Kamis, 16 Juni 2016

Kenduri dan Pertanyaan Kyai

Sore ini saya baca sebuah artikel tentang hal yang sempat heboh di social media. Saya suka artikelnya, bila Anda tertarik bisa dibaca disini.

Sudut pandang artikel tersebut menarik menurut saya. Seperti biasa saya lalu jadi baper, kotak ingatan masa lalu tumpah ruah.

Kenduri (atau saya sering nyebutnya slametan) adalah hal yang sering keluarga saya lakukan, apalagi orang tua saya masih memegang adat Jawa.

Siklus hidup manusia jawa tidak bisa lepas dari yang namanya slametan. Dimulai sejak dalam kandungan hingga meninggal, beragam acara slametan diadakan.

Intinya cuma satu memohon agar selalu selamat dan bersyukur atas karunia Tuhan.

Suatu saat kala saya main ke rumah kyai saya, beliau sempat membahas slametan ini. Bukan tentang uba-rampe-nya (hal-hal yang harus ada dalam sebuah kenduri, dalam adat jawa saat kenduri kadang berbeda-beda makanan yang harus ada tergantung peruntukan kenduri) namun lebih pada pembagian berkat (makanan yang dibagikan saat kenduri).

Saat itu beliau bertanya pada saya, siapa yang seharusnya pertama kali (prioritas utama) mendapatkan berkat tersebut. Bila sudah begini, saya biasanya super hati-hati menjawab.

Seringnya saya malah diam sambil senyum tolol ... he3x.

Saya menjawab kebiasaan di keluarga kami saat kenduri, yang didahulukan adalah bagian dapur. Kami sering kali meminta bantuan tetangga (yang menyediakan jasa/tenaga untuk memasak) kadang dua sampai tiga orang selama tiga hari dan masih dibantu saudara sepupu atau saudara bapak saya.

Tentu mereka ini tidak sempat memasak untuk di rumah sendiri. Untuk saudara pasti ada hantaran makanan selain diundang kenduri.

Kemudian kyai melanjut lalu siapa lagi.

Saya jawab tetangga, orang masjid, janda-janda dan terakhir orang yang tidak datang. Untuk dua yang terakhir kami antarkan. Kadang ditambah bekas guru bapak saya saat SD dan kenalan baik.

Kemudian kyai menjelaskan bahwa dalam kenduri itu yang utama dapat berkat adalah bagian dapur. Orang yang memasak. Karena tanpa mereka beras tidak bisa jadi nasi, bahan mentah tidak bisa jadi makanan.

Kemudian baru janda-janda apalagi bila tidak punya. Lalu tetangga sekitar karena bila kita kesusahan tetangga sekitar juga yang pertama menolong.

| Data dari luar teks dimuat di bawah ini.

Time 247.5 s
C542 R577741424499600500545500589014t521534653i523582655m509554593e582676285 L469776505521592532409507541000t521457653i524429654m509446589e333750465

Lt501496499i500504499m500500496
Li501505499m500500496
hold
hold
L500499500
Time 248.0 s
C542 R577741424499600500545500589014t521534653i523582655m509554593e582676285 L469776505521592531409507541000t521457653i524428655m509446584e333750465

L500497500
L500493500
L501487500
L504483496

Dan terakhir adalah orang-orang masjid. Sering kali urutan itu terbalik. Menurut beliau semua orang bisa berdoa, bukan hanya para ulama saja yang bisa.

Saya hanya senyum. Saya tahu kemana arah kyai berbicara dan apa maksud serta maknanya.

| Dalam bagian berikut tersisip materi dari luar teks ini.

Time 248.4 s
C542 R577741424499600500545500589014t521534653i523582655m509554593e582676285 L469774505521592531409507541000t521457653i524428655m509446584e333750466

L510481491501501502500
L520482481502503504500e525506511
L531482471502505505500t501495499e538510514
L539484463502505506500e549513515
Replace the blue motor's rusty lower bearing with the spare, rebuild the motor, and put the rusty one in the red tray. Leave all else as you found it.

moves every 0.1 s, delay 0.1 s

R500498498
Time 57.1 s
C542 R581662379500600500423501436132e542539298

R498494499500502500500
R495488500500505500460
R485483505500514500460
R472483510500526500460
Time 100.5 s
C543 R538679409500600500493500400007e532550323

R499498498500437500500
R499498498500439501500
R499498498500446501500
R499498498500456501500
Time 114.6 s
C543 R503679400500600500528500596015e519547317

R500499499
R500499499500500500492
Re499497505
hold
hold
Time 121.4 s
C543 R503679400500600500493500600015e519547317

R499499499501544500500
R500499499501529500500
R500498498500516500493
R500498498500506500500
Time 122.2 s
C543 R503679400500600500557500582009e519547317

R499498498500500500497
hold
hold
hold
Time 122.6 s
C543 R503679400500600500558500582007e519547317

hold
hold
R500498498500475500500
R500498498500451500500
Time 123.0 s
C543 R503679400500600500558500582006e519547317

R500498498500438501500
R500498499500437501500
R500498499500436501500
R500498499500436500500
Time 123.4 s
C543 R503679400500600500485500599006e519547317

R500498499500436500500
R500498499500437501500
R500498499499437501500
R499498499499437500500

Hal yang mirip juga pernah saya lihat di kantor. Pedagang makanan sering masuk kantor kami. Salah satunya adalah penjual roti.

Kebetulan teman kantor saya ada yang sangat mengenalnya, sehingga ia berani menggodanya. Penjual ini suka menabung untuk berdana korban perang di luar negeri.

Teman kantor ini suka menasehatinya, untuk apa memberi santunan pada yang jauh padahal masih banyak yang membutuhkan santunan disekitar kita.